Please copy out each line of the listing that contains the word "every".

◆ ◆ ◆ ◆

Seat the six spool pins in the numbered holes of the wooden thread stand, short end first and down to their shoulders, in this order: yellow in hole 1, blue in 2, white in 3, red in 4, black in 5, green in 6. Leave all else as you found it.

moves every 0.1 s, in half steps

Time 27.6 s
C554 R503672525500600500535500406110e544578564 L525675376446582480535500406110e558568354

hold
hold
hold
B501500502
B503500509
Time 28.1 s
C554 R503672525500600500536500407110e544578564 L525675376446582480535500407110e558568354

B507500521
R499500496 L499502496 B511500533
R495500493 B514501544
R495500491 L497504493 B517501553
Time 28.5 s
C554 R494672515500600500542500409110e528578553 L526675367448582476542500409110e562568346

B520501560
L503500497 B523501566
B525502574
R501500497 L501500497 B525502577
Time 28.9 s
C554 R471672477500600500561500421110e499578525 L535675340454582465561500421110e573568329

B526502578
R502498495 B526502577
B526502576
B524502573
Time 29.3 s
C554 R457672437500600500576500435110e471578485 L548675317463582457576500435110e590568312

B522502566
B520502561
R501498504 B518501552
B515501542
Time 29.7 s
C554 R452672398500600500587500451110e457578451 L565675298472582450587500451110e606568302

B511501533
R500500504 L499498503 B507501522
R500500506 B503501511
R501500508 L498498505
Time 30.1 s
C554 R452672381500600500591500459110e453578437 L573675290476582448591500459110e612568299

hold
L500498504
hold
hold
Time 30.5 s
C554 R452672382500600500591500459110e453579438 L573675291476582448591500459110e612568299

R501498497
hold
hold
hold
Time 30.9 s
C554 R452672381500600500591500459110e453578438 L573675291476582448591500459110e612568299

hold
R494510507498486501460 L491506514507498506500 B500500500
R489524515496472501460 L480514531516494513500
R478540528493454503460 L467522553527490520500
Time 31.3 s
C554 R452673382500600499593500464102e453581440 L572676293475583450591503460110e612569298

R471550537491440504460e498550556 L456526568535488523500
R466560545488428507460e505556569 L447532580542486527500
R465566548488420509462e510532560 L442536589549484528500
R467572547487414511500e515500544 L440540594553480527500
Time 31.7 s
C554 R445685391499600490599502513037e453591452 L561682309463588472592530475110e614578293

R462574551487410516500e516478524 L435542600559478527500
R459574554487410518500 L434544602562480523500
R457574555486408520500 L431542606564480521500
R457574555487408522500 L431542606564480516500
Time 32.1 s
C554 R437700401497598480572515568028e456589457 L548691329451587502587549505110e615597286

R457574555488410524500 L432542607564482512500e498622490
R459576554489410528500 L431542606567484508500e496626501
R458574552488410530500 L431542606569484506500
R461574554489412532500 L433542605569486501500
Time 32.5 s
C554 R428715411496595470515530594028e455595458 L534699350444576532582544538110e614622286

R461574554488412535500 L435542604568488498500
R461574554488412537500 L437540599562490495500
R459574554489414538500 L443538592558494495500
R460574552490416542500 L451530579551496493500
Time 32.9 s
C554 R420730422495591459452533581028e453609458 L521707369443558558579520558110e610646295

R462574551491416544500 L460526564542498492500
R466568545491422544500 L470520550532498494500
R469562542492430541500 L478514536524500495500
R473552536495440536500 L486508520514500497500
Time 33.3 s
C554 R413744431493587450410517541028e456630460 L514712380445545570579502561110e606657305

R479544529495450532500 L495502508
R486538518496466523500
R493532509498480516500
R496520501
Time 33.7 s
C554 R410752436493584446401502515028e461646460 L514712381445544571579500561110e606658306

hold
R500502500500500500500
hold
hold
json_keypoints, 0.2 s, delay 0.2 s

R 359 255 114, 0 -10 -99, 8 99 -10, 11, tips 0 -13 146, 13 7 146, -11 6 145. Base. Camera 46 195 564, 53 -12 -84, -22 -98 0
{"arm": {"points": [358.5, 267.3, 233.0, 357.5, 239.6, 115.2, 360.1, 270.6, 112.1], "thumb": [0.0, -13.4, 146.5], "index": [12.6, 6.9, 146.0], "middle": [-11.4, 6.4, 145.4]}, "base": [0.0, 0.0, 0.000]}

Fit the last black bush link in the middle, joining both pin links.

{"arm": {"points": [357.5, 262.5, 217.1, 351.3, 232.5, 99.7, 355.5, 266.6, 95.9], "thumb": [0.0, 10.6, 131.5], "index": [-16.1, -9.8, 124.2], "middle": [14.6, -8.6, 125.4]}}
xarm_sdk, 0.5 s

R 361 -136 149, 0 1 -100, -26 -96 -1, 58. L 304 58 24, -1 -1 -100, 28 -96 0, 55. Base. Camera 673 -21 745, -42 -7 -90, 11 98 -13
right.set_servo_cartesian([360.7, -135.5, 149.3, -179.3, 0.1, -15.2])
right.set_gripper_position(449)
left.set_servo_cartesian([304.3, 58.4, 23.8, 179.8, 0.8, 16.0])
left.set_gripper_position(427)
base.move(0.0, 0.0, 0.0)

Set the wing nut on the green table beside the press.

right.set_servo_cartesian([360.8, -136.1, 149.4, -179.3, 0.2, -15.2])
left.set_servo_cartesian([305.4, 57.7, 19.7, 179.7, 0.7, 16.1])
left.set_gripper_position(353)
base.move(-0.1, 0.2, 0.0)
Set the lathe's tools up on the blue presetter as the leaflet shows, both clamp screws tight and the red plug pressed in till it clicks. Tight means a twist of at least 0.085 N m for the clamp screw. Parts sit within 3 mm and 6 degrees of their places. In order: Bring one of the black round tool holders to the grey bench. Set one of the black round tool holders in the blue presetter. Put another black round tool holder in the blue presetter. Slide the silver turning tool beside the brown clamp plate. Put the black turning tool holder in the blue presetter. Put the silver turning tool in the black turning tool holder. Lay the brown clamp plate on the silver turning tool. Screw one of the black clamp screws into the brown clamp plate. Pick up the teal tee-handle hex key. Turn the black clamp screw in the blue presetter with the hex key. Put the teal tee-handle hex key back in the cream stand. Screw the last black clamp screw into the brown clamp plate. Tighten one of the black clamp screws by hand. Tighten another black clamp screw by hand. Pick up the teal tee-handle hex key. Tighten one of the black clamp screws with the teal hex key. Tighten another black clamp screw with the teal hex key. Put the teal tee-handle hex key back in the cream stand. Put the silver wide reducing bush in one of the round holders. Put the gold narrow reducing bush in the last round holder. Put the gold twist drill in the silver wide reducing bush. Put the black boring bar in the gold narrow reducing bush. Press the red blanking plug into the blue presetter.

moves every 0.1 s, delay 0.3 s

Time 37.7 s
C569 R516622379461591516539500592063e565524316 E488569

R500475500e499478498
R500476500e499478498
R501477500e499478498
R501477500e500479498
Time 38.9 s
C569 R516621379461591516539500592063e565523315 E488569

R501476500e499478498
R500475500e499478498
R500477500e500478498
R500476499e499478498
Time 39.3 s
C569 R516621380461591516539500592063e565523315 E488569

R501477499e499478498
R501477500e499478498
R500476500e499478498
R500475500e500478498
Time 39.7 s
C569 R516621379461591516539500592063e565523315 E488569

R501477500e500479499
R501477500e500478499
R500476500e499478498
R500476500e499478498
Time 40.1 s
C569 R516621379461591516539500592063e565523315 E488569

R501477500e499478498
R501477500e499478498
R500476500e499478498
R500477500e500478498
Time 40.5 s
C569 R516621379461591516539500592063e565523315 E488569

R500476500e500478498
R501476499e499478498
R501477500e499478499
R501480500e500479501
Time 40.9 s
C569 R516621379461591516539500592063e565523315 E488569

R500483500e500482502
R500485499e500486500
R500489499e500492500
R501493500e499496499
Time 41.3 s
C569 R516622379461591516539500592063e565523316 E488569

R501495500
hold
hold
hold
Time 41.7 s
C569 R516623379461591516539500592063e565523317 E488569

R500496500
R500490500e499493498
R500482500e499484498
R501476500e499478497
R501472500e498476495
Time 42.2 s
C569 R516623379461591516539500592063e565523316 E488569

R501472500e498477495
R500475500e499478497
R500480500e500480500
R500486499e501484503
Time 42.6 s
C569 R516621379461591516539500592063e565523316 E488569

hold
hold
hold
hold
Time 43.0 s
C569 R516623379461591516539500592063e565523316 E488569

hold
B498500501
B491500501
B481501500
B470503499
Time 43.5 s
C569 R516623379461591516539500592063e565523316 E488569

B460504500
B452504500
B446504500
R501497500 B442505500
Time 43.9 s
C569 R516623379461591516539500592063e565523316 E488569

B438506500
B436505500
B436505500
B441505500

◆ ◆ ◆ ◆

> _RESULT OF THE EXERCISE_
moves every 0.1 s, in half steps
moves every 0.1 s, delay 0.3 s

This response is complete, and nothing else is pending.